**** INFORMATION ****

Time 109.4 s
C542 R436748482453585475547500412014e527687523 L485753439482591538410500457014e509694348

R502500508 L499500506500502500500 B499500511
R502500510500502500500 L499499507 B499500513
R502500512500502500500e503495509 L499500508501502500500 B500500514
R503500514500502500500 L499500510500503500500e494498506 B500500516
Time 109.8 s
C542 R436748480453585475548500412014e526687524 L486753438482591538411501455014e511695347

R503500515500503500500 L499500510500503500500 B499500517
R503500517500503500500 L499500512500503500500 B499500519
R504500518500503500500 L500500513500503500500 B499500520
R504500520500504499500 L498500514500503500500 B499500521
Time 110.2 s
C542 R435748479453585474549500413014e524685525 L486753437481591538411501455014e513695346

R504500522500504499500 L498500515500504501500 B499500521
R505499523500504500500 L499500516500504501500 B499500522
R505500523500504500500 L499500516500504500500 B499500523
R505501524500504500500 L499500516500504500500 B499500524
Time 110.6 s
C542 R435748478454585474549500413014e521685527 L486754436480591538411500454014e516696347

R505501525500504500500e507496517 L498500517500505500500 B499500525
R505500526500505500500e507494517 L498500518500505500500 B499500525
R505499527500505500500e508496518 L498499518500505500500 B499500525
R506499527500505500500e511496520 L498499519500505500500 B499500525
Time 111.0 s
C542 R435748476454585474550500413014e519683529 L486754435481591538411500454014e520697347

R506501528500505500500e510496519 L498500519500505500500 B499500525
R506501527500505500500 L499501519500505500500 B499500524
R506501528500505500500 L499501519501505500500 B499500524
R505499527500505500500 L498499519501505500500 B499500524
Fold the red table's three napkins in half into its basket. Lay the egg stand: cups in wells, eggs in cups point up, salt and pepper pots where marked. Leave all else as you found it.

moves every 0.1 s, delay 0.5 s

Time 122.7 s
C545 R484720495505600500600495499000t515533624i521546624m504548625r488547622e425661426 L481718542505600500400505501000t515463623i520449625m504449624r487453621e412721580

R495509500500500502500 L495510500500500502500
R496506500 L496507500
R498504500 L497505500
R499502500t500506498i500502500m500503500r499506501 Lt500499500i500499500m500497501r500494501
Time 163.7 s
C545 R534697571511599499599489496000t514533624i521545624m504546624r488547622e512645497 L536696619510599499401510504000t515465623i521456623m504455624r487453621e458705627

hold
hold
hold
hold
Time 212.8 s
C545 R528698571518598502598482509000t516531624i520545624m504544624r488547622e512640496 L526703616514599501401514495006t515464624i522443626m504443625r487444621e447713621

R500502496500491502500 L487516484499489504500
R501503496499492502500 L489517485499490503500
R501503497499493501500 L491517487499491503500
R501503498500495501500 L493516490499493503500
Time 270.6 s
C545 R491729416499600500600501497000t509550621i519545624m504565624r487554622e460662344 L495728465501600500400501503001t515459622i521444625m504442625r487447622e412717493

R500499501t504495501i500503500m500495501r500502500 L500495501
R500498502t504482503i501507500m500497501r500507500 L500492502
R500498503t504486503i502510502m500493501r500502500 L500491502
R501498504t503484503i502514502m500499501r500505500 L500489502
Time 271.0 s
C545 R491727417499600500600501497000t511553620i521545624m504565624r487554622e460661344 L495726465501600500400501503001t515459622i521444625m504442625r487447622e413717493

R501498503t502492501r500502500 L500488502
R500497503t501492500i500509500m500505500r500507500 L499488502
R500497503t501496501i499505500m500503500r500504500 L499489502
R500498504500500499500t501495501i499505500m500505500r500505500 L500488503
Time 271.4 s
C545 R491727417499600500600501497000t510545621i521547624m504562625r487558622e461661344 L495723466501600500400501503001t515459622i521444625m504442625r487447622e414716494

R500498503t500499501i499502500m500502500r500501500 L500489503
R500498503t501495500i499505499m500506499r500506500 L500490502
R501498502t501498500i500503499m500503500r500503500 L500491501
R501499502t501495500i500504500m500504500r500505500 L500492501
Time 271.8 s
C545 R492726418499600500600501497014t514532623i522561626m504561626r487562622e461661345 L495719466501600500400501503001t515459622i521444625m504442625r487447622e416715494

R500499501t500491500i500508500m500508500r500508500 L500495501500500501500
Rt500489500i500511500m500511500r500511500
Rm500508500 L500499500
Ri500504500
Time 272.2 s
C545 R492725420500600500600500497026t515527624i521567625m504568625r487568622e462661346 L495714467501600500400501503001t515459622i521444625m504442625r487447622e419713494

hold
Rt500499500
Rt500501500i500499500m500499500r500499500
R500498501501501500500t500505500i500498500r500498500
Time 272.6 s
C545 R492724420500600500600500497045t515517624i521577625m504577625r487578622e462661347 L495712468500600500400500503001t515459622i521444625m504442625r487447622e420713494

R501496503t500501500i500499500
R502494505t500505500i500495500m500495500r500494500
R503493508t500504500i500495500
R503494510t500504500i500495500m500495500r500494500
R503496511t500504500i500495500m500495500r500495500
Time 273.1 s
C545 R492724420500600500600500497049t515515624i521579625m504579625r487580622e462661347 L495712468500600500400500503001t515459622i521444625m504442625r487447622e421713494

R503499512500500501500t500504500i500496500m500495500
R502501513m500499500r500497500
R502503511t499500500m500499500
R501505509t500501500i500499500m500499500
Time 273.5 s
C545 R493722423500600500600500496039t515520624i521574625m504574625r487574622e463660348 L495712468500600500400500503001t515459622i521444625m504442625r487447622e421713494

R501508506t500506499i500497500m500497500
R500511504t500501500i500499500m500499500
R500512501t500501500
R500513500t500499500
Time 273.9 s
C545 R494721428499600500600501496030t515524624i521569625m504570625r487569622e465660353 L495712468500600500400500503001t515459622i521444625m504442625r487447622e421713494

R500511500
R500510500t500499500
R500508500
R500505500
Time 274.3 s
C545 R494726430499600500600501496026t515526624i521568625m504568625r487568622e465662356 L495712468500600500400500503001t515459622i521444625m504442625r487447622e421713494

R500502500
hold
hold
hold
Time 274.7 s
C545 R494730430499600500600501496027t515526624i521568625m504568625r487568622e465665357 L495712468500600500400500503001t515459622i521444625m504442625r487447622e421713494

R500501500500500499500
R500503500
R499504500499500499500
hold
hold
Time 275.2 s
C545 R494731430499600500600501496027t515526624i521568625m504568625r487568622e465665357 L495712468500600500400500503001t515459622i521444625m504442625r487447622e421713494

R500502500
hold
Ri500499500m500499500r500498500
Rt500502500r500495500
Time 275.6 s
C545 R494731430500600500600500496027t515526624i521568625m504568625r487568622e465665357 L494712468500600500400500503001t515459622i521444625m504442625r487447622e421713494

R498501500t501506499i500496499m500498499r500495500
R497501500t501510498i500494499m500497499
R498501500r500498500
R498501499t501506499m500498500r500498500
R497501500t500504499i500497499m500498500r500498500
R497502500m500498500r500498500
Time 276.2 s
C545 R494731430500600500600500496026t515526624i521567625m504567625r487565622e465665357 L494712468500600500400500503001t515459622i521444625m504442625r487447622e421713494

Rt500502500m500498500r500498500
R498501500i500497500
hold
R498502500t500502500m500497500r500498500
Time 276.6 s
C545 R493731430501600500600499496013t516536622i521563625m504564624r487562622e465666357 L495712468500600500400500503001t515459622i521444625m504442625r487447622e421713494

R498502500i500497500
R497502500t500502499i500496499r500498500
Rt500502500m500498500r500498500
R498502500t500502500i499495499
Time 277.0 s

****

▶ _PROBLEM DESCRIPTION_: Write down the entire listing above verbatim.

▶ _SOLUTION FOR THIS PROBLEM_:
Time 109.4 s
C542 R436748482453585475547500412014e527687523 L485753439482591538410500457014e509694348

R502500508 L499500506500502500500 B499500511
R502500510500502500500 L499499507 B499500513
R502500512500502500500e503495509 L499500508501502500500 B500500514
R503500514500502500500 L499500510500503500500e494498506 B500500516
Time 109.8 s
C542 R436748480453585475548500412014e526687524 L486753438482591538411501455014e511695347

R503500515500503500500 L499500510500503500500 B499500517
R503500517500503500500 L499500512500503500500 B499500519
R504500518500503500500 L500500513500503500500 B499500520
R504500520500504499500 L498500514500503500500 B499500521
Time 110.2 s
C542 R435748479453585474549500413014e524685525 L486753437481591538411501455014e513695346

R504500522500504499500 L498500515500504501500 B499500521
R505499523500504500500 L499500516500504501500 B499500522
R505500523500504500500 L499500516500504500500 B499500523
R505501524500504500500 L499500516500504500500 B499500524
Time 110.6 s
C542 R435748478454585474549500413014e521685527 L486754436480591538411500454014e516696347

R505501525500504500500e507496517 L498500517500505500500 B499500525
R505500526500505500500e507494517 L498500518500505500500 B499500525
R505499527500505500500e508496518 L498499518500505500500 B499500525
R506499527500505500500e511496520 L498499519500505500500 B499500525
Time 111.0 s
C542 R435748476454585474550500413014e519683529 L486754435481591538411500454014e520697347

R506501528500505500500e510496519 L498500519500505500500 B499500525
R506501527500505500500 L499501519500505500500 B499500524
R506501528500505500500 L499501519501505500500 B499500524
R505499527500505500500 L498499519501505500500 B499500524
Fold the red table's three napkins in half into its basket. Lay the egg stand: cups in wells, eggs in cups point up, salt and pepper pots where marked. Leave all else as you found it.

moves every 0.1 s, delay 0.5 s

Time 122.7 s
C545 R484720495505600500600495499000t515533624i521546624m504548625r488547622e425661426 L481718542505600500400505501000t515463623i520449625m504449624r487453621e412721580

R495509500500500502500 L495510500500500502500
R496506500 L496507500
R498504500 L497505500
R499502500t500506498i500502500m500503500r499506501 Lt500499500i500499500m500497501r500494501
Time 163.7 s
C545 R534697571511599499599489496000t514533624i521545624m504546624r488547622e512645497 L536696619510599499401510504000t515465623i521456623m504455624r487453621e458705627

hold
hold
hold
hold
Time 212.8 s
C545 R528698571518598502598482509000t516531624i520545624m504544624r488547622e512640496 L526703616514599501401514495006t515464624i522443626m504443625r487444621e447713621

R500502496500491502500 L487516484499489504500
R501503496499492502500 L489517485499490503500
R501503497499493501500 L491517487499491503500
R501503498500495501500 L493516490499493503500
Time 270.6 s
C545 R491729416499600500600501497000t509550621i519545624m504565624r487554622e460662344 L495728465501600500400501503001t515459622i521444625m504442625r487447622e412717493

R500499501t504495501i500503500m500495501r500502500 L500495501
R500498502t504482503i501507500m500497501r500507500 L500492502
R500498503t504486503i502510502m500493501r500502500 L500491502
R501498504t503484503i502514502m500499501r500505500 L500489502
Time 271.0 s
C545 R491727417499600500600501497000t511553620i521545624m504565624r487554622e460661344 L495726465501600500400501503001t515459622i521444625m504442625r487447622e413717493

R501498503t502492501r500502500 L500488502
R500497503t501492500i500509500m500505500r500507500 L499488502
R500497503t501496501i499505500m500503500r500504500 L499489502
R500498504500500499500t501495501i499505500m500505500r500505500 L500488503
Time 271.4 s
C545 R491727417499600500600501497000t510545621i521547624m504562625r487558622e461661344 L495723466501600500400501503001t515459622i521444625m504442625r487447622e414716494

R500498503t500499501i499502500m500502500r500501500 L500489503
R500498503t501495500i499505499m500506499r500506500 L500490502
R501498502t501498500i500503499m500503500r500503500 L500491501
R501499502t501495500i500504500m500504500r500505500 L500492501
Time 271.8 s
C545 R492726418499600500600501497014t514532623i522561626m504561626r487562622e461661345 L495719466501600500400501503001t515459622i521444625m504442625r487447622e416715494

R500499501t500491500i500508500m500508500r500508500 L500495501500500501500
Rt500489500i500511500m500511500r500511500
Rm500508500 L500499500
Ri500504500
Time 272.2 s
C545 R492725420500600500600500497026t515527624i521567625m504568625r487568622e462661346 L495714467501600500400501503001t515459622i521444625m504442625r487447622e419713494

hold
Rt500499500
Rt500501500i500499500m500499500r500499500
R500498501501501500500t500505500i500498500r500498500
Time 272.6 s
C545 R492724420500600500600500497045t515517624i521577625m504577625r487578622e462661347 L495712468500600500400500503001t515459622i521444625m504442625r487447622e420713494

R501496503t500501500i500499500
R502494505t500505500i500495500m500495500r500494500
R503493508t500504500i500495500
R503494510t500504500i500495500m500495500r500494500
R503496511t500504500i500495500m500495500r500495500
Time 273.1 s
C545 R492724420500600500600500497049t515515624i521579625m504579625r487580622e462661347 L495712468500600500400500503001t515459622i521444625m504442625r487447622e421713494

R503499512500500501500t500504500i500496500m500495500
R502501513m500499500r500497500
R502503511t499500500m500499500
R501505509t500501500i500499500m500499500
Time 273.5 s
C545 R493722423500600500600500496039t515520624i521574625m504574625r487574622e463660348 L495712468500600500400500503001t515459622i521444625m504442625r487447622e421713494

R501508506t500506499i500497500m500497500
R500511504t500501500i500499500m500499500
R500512501t500501500
R500513500t500499500
Time 273.9 s
C545 R494721428499600500600501496030t515524624i521569625m504570625r487569622e465660353 L495712468500600500400500503001t515459622i521444625m504442625r487447622e421713494

R500511500
R500510500t500499500
R500508500
R500505500
Time 274.3 s
C545 R494726430499600500600501496026t515526624i521568625m504568625r487568622e465662356 L495712468500600500400500503001t515459622i521444625m504442625r487447622e421713494

R500502500
hold
hold
hold
Time 274.7 s
C545 R494730430499600500600501496027t515526624i521568625m504568625r487568622e465665357 L495712468500600500400500503001t515459622i521444625m504442625r487447622e421713494

R500501500500500499500
R500503500
R499504500499500499500
hold
hold
Time 275.2 s
C545 R494731430499600500600501496027t515526624i521568625m504568625r487568622e465665357 L495712468500600500400500503001t515459622i521444625m504442625r487447622e421713494

R500502500
hold
Ri500499500m500499500r500498500
Rt500502500r500495500
Time 275.6 s
C545 R494731430500600500600500496027t515526624i521568625m504568625r487568622e465665357 L494712468500600500400500503001t515459622i521444625m504442625r487447622e421713494

R498501500t501506499i500496499m500498499r500495500
R497501500t501510498i500494499m500497499
R498501500r500498500
R498501499t501506499m500498500r500498500
R497501500t500504499i500497499m500498500r500498500
R497502500m500498500r500498500
Time 276.2 s
C545 R494731430500600500600500496026t515526624i521567625m504567625r487565622e465665357 L494712468500600500400500503001t515459622i521444625m504442625r487447622e421713494

Rt500502500m500498500r500498500
R498501500i500497500
hold
R498502500t500502500m500497500r500498500
Time 276.6 s
C545 R493731430501600500600499496013t516536622i521563625m504564624r487562622e465666357 L495712468500600500400500503001t515459622i521444625m504442625r487447622e421713494

R498502500i500497500
R497502500t500502499i500496499r500498500
Rt500502500m500498500r500498500
R498502500t500502500i499495499
Time 277.0 s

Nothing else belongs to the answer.